O livro aborda vários tipos de amor, ou melhor, do enamorar – do tomar para si. Do platônico ao carnal, do patético ao obsessivo. Onírico e melancólico. Maria Dolz  observa de longe o ato de enamorar até encontrar-se em um. Ela se nega a aceitar a situação de estar enamorada e vive um dilema de não questionar e aceitar ser uma mera amante. De tão conformada com essa circunstância não assume intimidade alguma, inclusive chama seu amásio somente pelo sobrenome. Como os pensamentos da narradora estão em aberto, é possível saber a eterna berlinda em que se encontra: sabe que o homem por quem está apaixonada não a quer e continua a ir para a cama com ele sem saber se voltará em outra ocasião. O caso da viúva é bem mais triste. Notar a ausência de Desvern impregnada ao lado de Luisa e a desorientação que ela sente, sempre falando no presente com a primeira pessoa do plural, é tocante. Quando comenta sobre os filhos é menos sensível e muito mais crua do que dá para se imaginar.

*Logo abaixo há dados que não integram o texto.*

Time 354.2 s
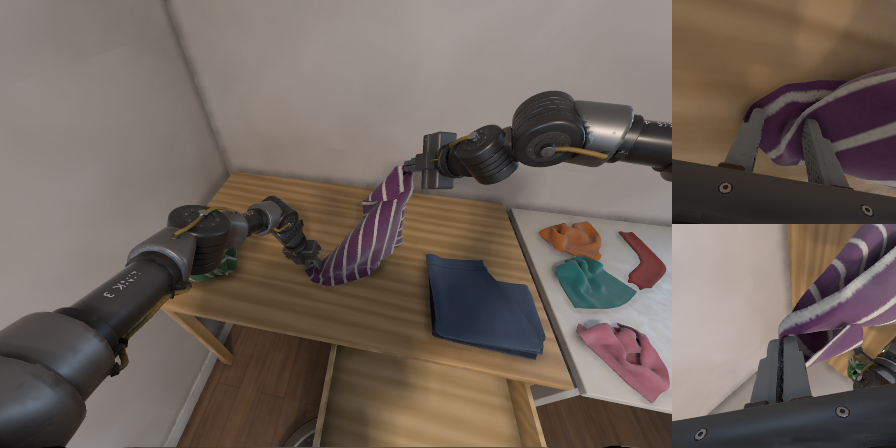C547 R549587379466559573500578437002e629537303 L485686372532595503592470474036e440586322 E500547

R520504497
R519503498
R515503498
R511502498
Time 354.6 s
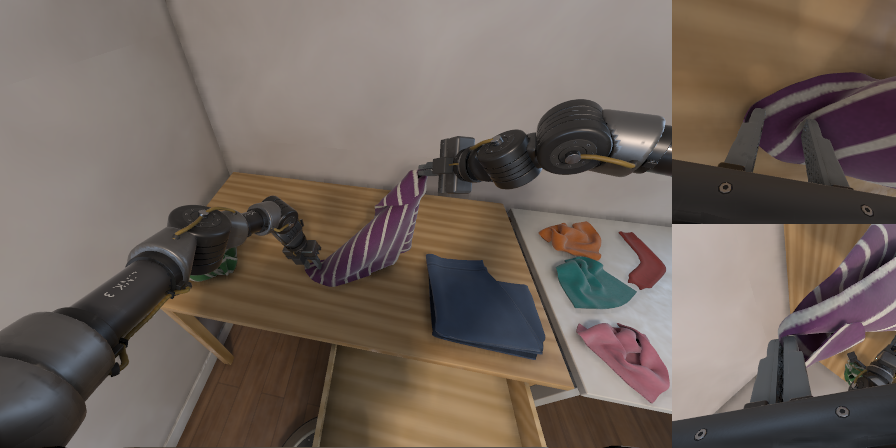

Javier Marías transforma a verborragia em labirinto, levando e trazendo assuntos a todo o momento e a cada nova linha, sem mostrar a saída. Um fluxo de consciência em vários momentos, um pouco desconexo, mas resumido brilhantemente em duas ou três palavras ao final do raciocínio – no melhor estilo Adorno da ficção. Na divisão de pensamentos de sua personagem principal, aparece o melhor amigo de Desvern, Javier Díaz-Varela. Um homem muito belo, solteiro convicto que cria uma ponte entre a morte e a presença dos mortos no plano terreno, comparando a história de O coronel Chabert (o livro de Balzac vem junto a edição brasileira de Os enamoramentos) com citações de MacBeth, para atormentar, perturbar e mexer mais ainda com os pensamentos da protagonista. Os embates das conversas entre Maria e Javier dão um tom delicioso para a narrativa. Aliás, os diálogos extensos de Os enamoramentos são um aperitivo à parte e quase imbatíveis por criarem a tridimensionalidade dos personagens. Não é determinante, portanto, a solução do mistério, do suspense, mas até onde ele pode levar seus personagens.

Os enamoramentos muitas vezes desperta a vontade de ler em voz alta e também de tentar burlar o labirinto, mas o caos superlativo da narrativa é necessário, felizmente. Maria Dolz arrebata, prende e alivia tudo em uma espiral, ou furacão, de palavras e devaneios. Javier Marías não é dos ficcionistas mais fáceis de ser lido, tampouco é dos mais difíceis. É preciso maturidade e atenção. A escrita segue uma linha de raciocínio lógico, mesmo que não aparente de início, que prende a cada vírgula, a cada dois pontos e a cada travessão. Uma experiência de narrativa indescritível que aborda o amor, esse assunto muito debatido na literatura, mas sem se entregar aos lugares-comuns.